I like watching the future of the club. That's why I get up early on a Sunday morning, or drive down to Canberra a day early, and go and watch the reserves play. Come 1.10pm on a Sunday afternoon, however, I want to watch a contest. And to be fair to the current group of Bloods, it has been pretty rare over the past 6 years that they haven't at least provided that, even on afternoons or evenings when they have been outclassed.
If that competitiveness culminates in a 2005 - or even a 2006 or 1996 - fantastic. But if "all" it culminates in is one spirited finals outing on a Saturday evening in the teeming rain at Telstra, well, that ain't so bad. Is it? (If you're not sure, seek out a Tigers fan and compare their experiences of watching lots of bright shiny kids rotated through their senior team, culminating in a September holiday. Year, after year, after year.)
I am also bemused by the apparent contradictions and inconsistencies inherent in the numerous "play the kids" cries over the years and the often savage reactions come Monday morning. Last year some (I agree not all, but a fairly vocal number) wrote off MOD and Smith as "not up to AFL standard" after a couple of senior games. "Send them back to Canberra" some cried. "Bring in the next lot." Even this week, the one player whose card we seem to have collectively marked "Go straight to Canberra. Do not pass Go" is exactly one of that group of "kids" who people want to play. So after just one game, a game in which more than half the seasoned senior players gave up after half an hour, the second least experienced player in the team has not only been consigned to the recycling bin, but quite openly ridiculed.
Sure, Barlow had a very ordinary night on Saturday. But he's played just a dozen senior games and has been serviceable to good in probably at least half of those. And don't let's forget that our 2008 Bobby Skilton medallist played games just as soft and insipid as Barlow's while he was still a developing youngster.

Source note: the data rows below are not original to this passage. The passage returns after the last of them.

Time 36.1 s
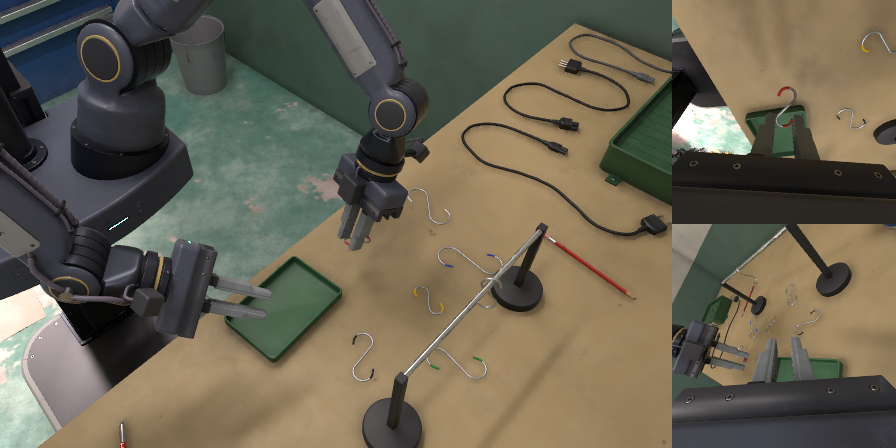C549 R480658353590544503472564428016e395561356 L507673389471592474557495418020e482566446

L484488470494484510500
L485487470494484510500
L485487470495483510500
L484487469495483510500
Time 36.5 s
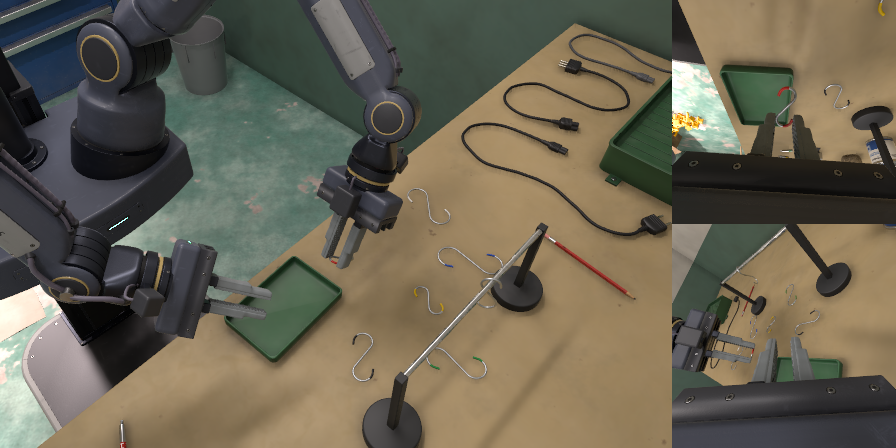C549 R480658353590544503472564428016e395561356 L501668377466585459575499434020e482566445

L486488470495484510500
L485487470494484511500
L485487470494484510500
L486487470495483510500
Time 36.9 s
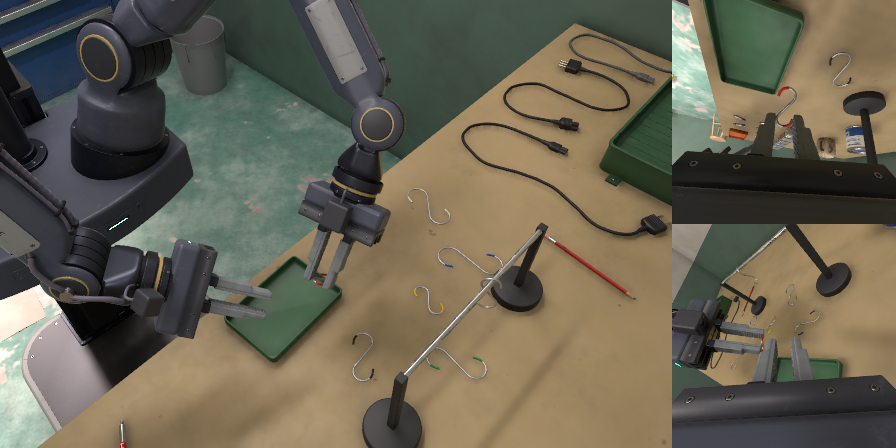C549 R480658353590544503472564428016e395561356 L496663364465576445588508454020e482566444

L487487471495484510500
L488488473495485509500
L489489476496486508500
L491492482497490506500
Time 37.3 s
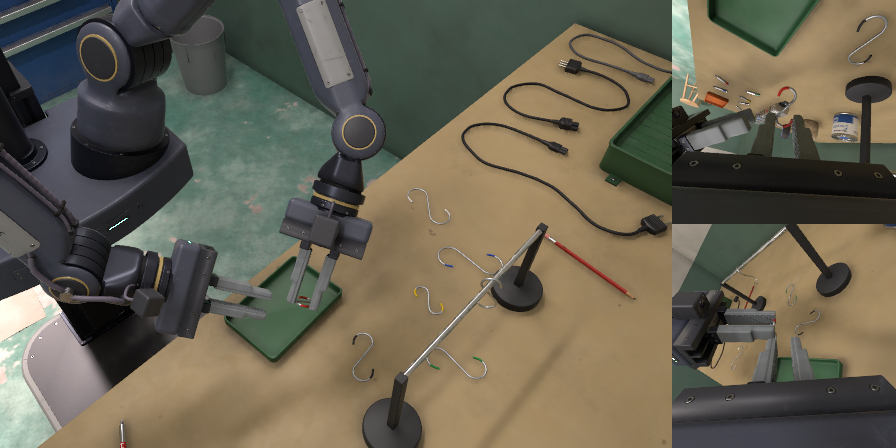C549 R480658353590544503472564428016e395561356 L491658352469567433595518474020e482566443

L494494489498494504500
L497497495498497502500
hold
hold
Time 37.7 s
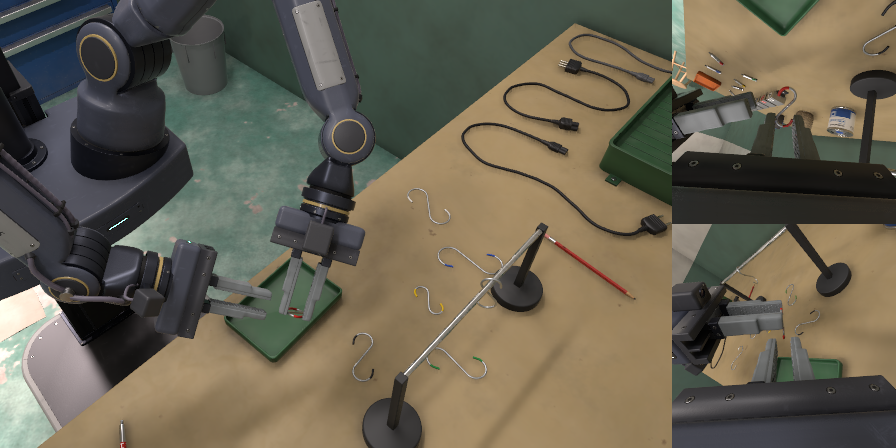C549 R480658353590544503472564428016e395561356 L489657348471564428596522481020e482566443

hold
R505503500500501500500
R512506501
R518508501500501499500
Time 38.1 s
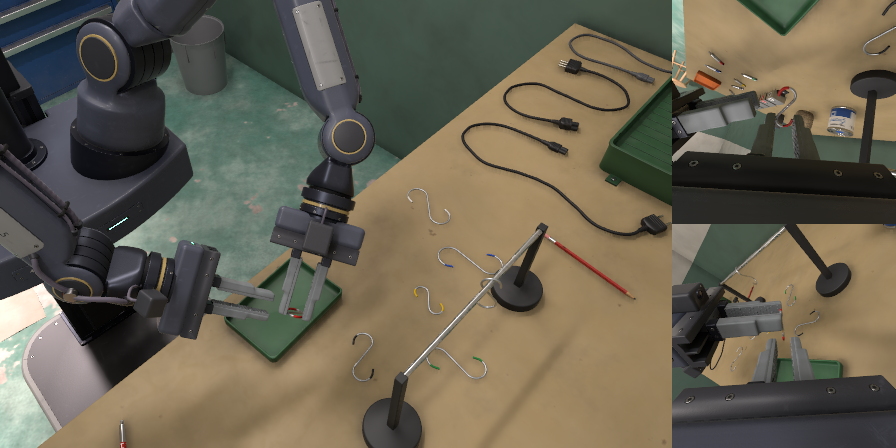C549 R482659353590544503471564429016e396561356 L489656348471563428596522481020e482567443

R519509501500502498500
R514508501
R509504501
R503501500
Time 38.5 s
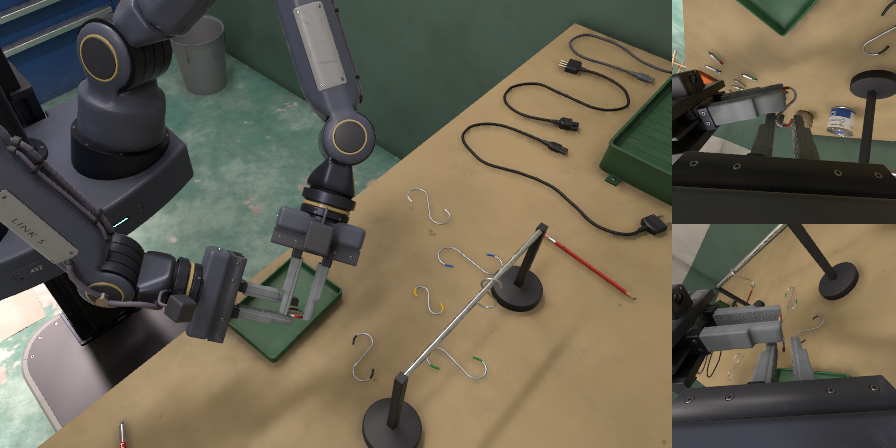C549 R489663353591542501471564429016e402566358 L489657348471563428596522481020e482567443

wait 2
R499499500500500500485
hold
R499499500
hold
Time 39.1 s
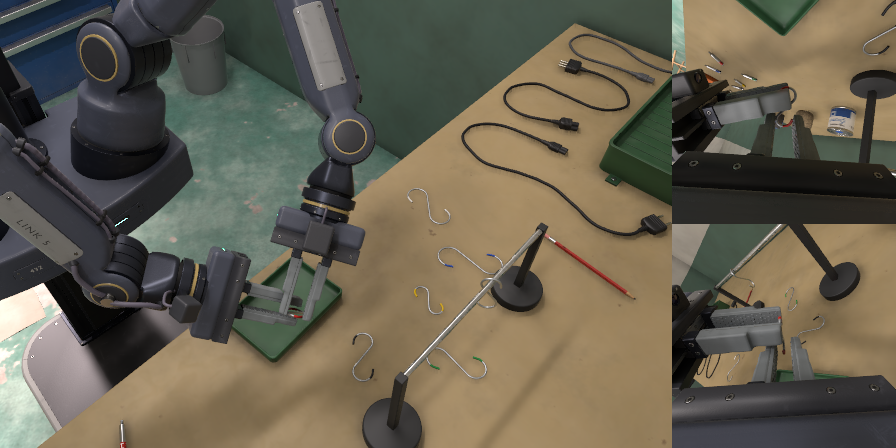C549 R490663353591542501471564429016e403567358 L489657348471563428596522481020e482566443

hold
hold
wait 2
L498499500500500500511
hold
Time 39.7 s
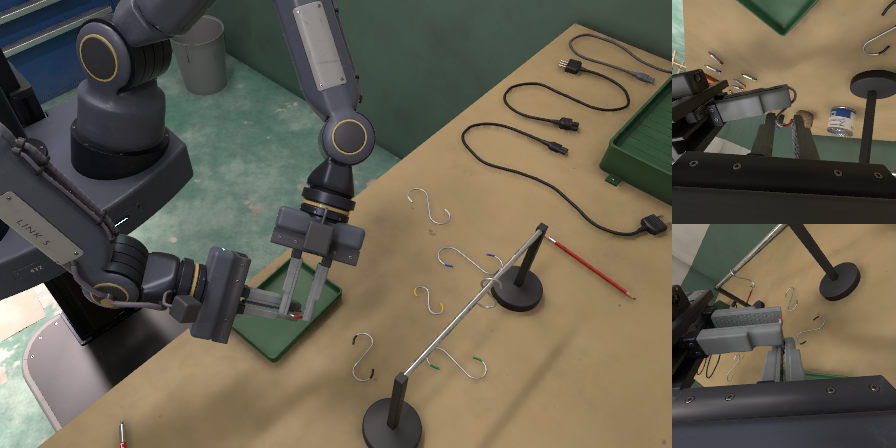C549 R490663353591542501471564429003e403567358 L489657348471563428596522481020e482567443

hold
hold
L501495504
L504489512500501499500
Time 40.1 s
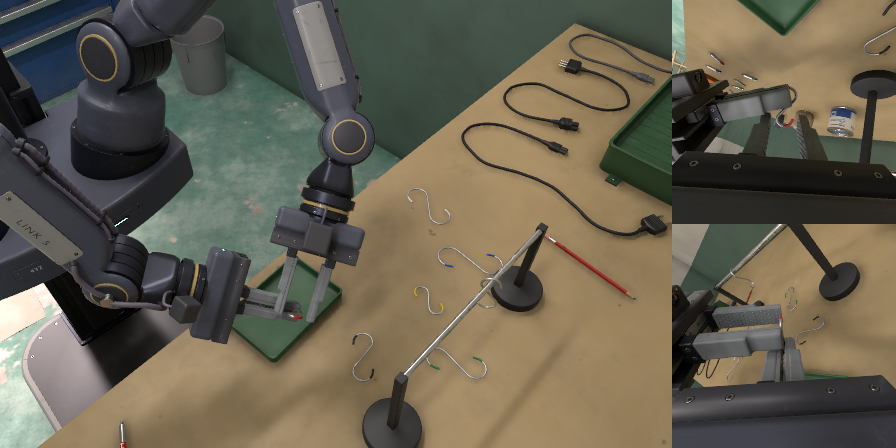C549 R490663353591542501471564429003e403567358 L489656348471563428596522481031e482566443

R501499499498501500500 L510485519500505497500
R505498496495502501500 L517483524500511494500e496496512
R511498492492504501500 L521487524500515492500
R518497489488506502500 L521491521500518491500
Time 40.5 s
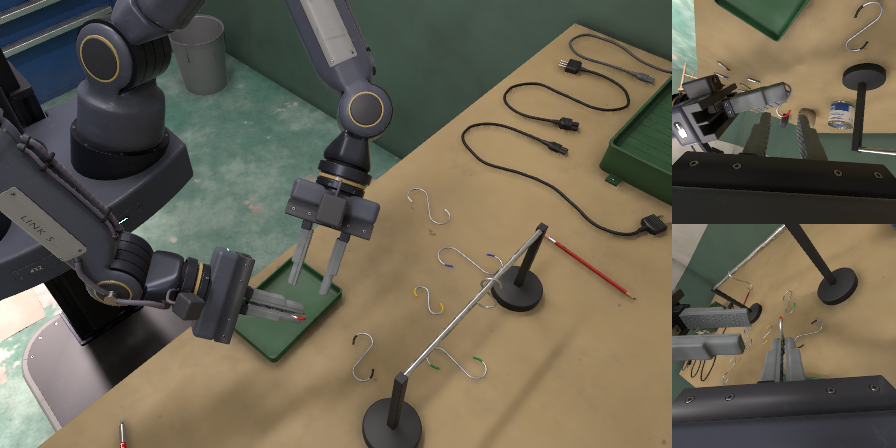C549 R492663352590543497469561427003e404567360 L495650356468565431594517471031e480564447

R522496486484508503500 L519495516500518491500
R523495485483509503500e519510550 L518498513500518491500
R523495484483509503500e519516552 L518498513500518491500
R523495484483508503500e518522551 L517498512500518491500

This rant isn't ultimately about Barlow, or McVeigh, or Johnston, or Smith, or MOD though. The point I am trying to make in - and yes I know, an extremely long winded way - is that you can't scream "play the kids" in one breath and then turn around and completely write them off when they are played. Well you can. Clearly. But it is both short-sighted and unfair.
And if the collective dreams of RWO are realised and more of the "kids" are played this season, are we still going to get the tooth gnarling each week when the team gets beaten, and cries of "why can't we be more like Geelong?" Or "oh no, we are doomed to 10 years of mediocrity"? Or "Roos has passed his use by date, let's get Wallace. Or Sheedy. Or Matthews"?
OK, so I know I have (somewhat unfairly) combined a variety of cries to demonstrate the inconsistencies in what we all seem to want. But specifically in respect of wanting the younger players to get their chances and then how their performances are assessed, I don't think I am being unfair at all. That appalling thread ridiculing Barlow is case in point. I bet MOD and Brabazon and Currie and Laidlaw and Smith and Meredith can't wait for their turns.
Sorry. Rant over. Back into my hole.